One of the paradoxes of the Apple-Sharp-Foxconn relationship is that despite intense demand from Apple for its components, Sharp's liquid-crystal display division loses money. Turning around that division, which suffers from industrywide overcapacity that is driving down prices, may be the sticking point in returning the company to profit. Worldwide TV shipments, the major user of display panels, fell about 8 percent in the first quarter as sales of LCD models dropped on an annual basis for the first time, research company DisplaySearch, part of NPD Group, said June 20.
"Sharp needs to show that it can fix its LCD unit," said Keita Wakabayashi, a Tokyo-based analyst at Mito Securities Co. "It should be able to improve its small-to-medium-size panel business because they are used in tablets and smartphones, where demand is growing."
Sharp said Aug. 2 it will cut 5,000 jobs as it reels from lower TV prices and demand, and a yen trading near its postwar high, reducing the value of overseas earnings. The company's net loss was ¥138.4 billion in the three months that ended June 30, widening from ¥49.3 billion a year earlier, it said.
Even after shares plunged more than 60 percent below the price both sides agreed to in March, Sharp and Foxconn, which employs 1.2 million workers on assembly lines in China, remain committed to the investment. Foxconn plans to renegotiate to lower the ¥550-per-share it had originally agreed, Simon Hsing, a spokesman for Hon Hai, said Friday.
Miyuki Nakayama, a spokeswoman for Osaka-based Sharp, declined comment on whether the company has been approached to renegotiate terms of the ¥67 billion investment Foxconn originally agreed to make.

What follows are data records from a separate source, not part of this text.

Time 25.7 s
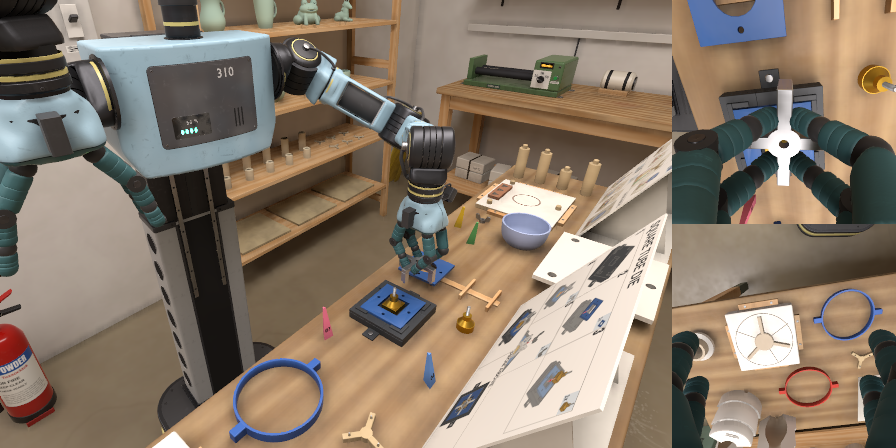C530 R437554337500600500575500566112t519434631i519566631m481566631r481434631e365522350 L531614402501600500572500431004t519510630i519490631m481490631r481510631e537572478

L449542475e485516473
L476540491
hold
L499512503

When Foxconn Technology Group agreed to buy its stake in Sharp, Gou also put ¥66 billion of his own money into an LCD venture with Sharp. The two groups have already agreed to collaborate, with Hon Hai planning to make the Japanese company's smartphones for sale in China, the world's biggest market for such devices, and Gou saying June 18 the companies will cooperate on assembling high-definition TVs.

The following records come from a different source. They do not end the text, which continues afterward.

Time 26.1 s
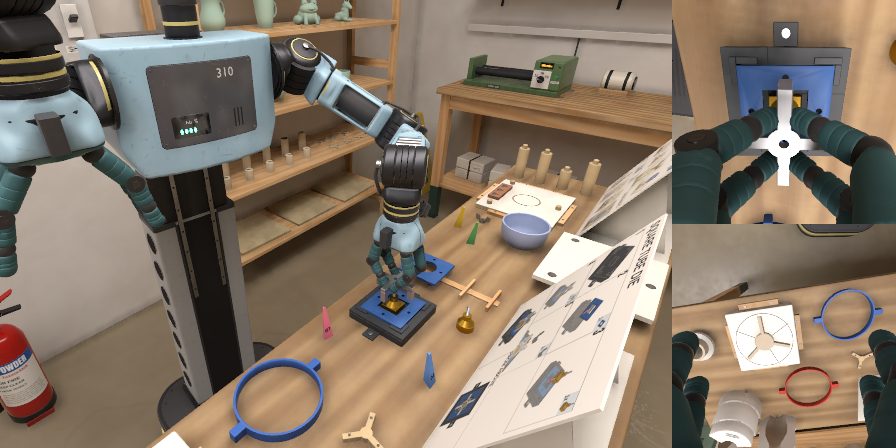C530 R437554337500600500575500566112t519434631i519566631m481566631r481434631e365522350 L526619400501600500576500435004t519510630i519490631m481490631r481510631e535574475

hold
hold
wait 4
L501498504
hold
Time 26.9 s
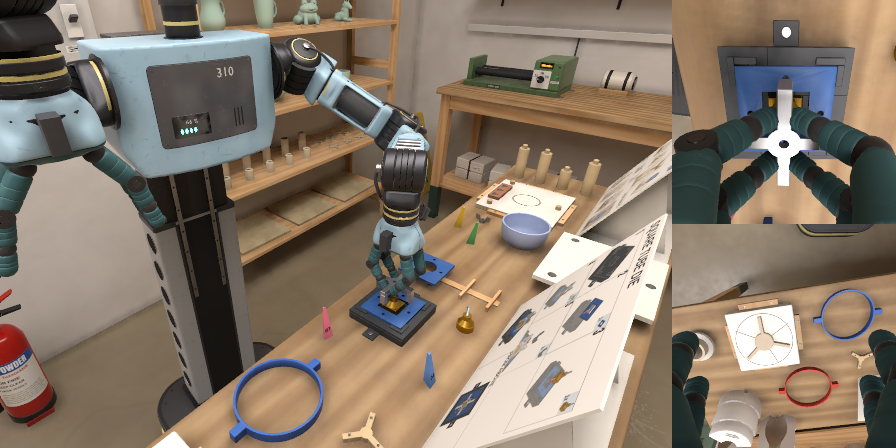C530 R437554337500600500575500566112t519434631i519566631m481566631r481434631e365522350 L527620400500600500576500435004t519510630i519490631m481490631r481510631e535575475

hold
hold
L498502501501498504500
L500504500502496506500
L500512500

Investors and ratings companies are not impressed. Credit Suisse Group AG and JPMorgan Chase & Co. downgraded their ratings on Sharp. Standard & Poor's cut its ratings to BBB from BBB+ and is still keeping the company on watch negative, meaning further downgrades are possible. Fitch Ratings also said the company's ratings may be cut to junk level in six to 12 months.

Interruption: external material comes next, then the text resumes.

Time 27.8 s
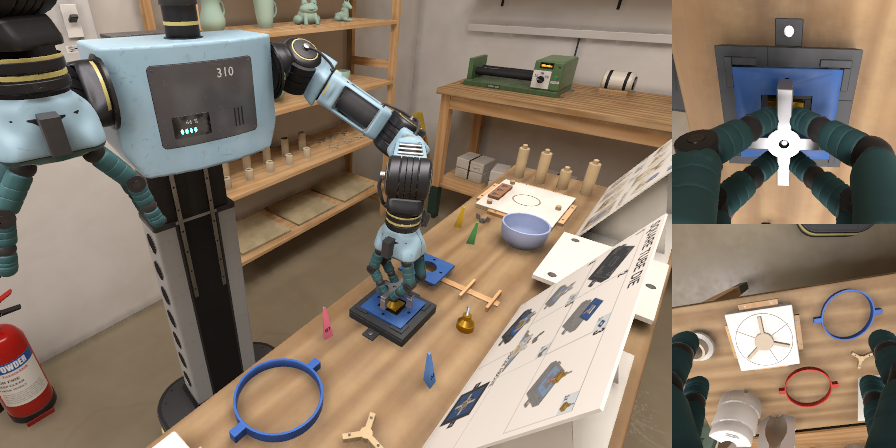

In July, the cost to insure Sharp's debt against default in the short term outstripped that for the longer term for the first time, a signal investors have concerns about the company's ability to repay debt. The company's net debt to shareholders' equity was 209.44, higher than its local peers in the country, according to data compiled by Bloomberg.
There could be more than just electronics in the Sharp-Foxconn deal. The Taiwanese firm may be able to use Sharp's home appliance and solar businesses to move into China and take on Samsung, a key supplier and competitor of Apple.
Sharp's health and environmental division makes white goods, including refrigerators, ovens and washing machines. Its information equipment group, which supplies cash registers, makes point-of-sales machines and printers.
These two are the company's only profitable businesses and accounted for about 31 percent of sales in the fiscal first quarter, according to company data.
"What needs to be focused on going forward is whether Hon Hai and Sharp will still have an alliance even if they can't agree on the terms," said Masahiko Ishino, an analyst at Mitsubishi UFJ Morgan Stanley Securities Co. in Tokyo. "It won't be positive news for Sharp if the alliance isn't maintained." Nor for Apple.